The answers to these questions not only affect the understanding of elementary particle physics; they can also have important implications for cosmology and our understanding of the large-scale structure of the Universe. Theoretical particle physics is focused on understanding whether there is a unified theory that explains all elementary particles and their interactions, including gravity. The most promising approaches such as string theory and membrane theory also involve modern mathematics. One of the biggest challenges is to extract unique predictions from these theories that can be verified by experiment.
Experimentalists in the Penn faculty are working on the following projects:
- The CDF experiment at the Tevatron collider at Fermi National Accelerator Laboratory, near Chicago. The Tevatron collides protons on their anti-matter counterparts, anti-protons, at a center of mass energy of 1.96 TeV, the highest energy in the world. The top quark, the most massive fundamental particle, was discovered here from data collected during 1989-1995. In the current operational period, from 2001 to 2009 , the Tevatron is accumulating over 50 times more data, providing the best opportunites until 2009 to study the top quark and to discover new fundamental particles.

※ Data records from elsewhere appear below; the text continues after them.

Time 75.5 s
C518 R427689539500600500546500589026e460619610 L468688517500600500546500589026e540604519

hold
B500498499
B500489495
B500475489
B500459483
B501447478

- The ATLAS experiment at the Large Hadron Collider (LHC) at CERN on the French-Swiss border. This facility will commence operation in late 2009 (after repairs on the collider are complete) and continue through 2020. The LHC will collide protons with protons at a center of mass energy of 14 TeV, that is seven times the Tevatron energy. Furthermore, the design luminosity of the LHC will be 100 times higher. This will be the premier facility of the era and will address the origin of electroweak symmetry breaking and other outstanding fundamental issues in particle physics.

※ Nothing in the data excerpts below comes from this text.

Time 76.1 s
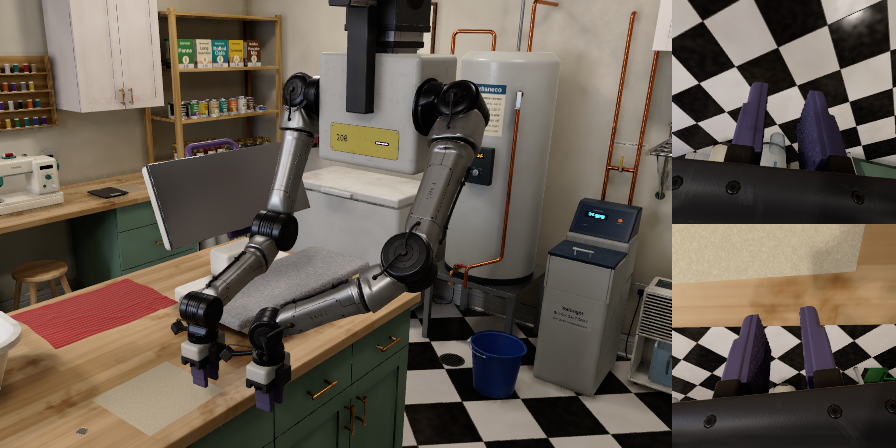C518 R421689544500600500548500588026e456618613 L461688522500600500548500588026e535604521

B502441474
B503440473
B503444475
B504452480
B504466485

- SNO+ will take advantage of the SNO cavity, vessel, water system, electronics and phototubes but will replace the heavy water with scintillator to lower the energy threshold. This lower threshold will allow study of the solar pep spectrum but, perhaps more interestingly, the addition of a small amount of 150Nd, a double beta decay isotope. Neutrinoless double beta decay is the primary goal of the Penn SNO+ group and the SNO+ experiment.

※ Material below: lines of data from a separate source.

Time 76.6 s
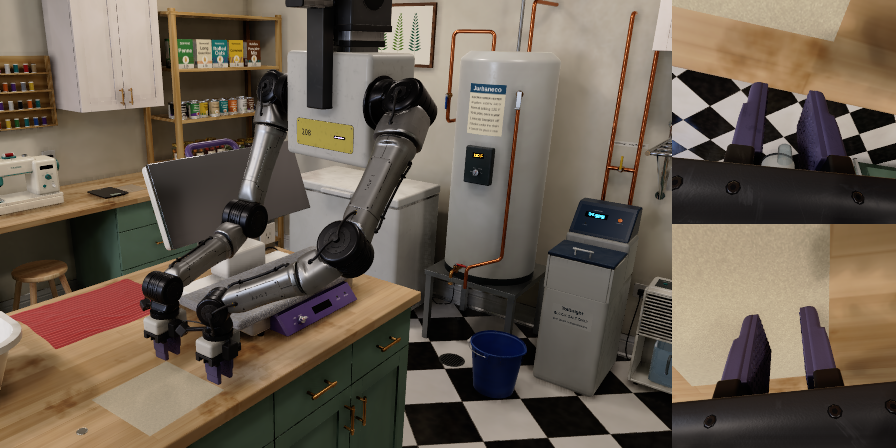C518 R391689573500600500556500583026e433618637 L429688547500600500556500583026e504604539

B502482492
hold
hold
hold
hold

- The DEAP/CLEAN experiment is a planned liquid noble gas detector sensitive to Weakly Interacting Massive Particles (WIMPs), which will be capable of using both liquid argon and liquid neon as the target and detection medium. What makes DEAP/CLEAN unique is that, unlike other liquid noble gas experiments that require both liquid and gas phases to detect scintillation light and ionization, DEAP/CLEAN is a purely liquid phase detector.
- DUSEL, the Deep Underground Science and Engineering Laboratory being constructed by the NSF at the former Homestake mine in South Dakota (site of Ray Davis’s Nobel winning measurement of solar neutrino flux) will house a very large long baseline neutrino oscillation (and nucleon decay) experiment. The planning for this experiment is just beginning but much of the argument for the project is based upon work done over the past several decades by Penn faculty (Davis, Lande, Mann).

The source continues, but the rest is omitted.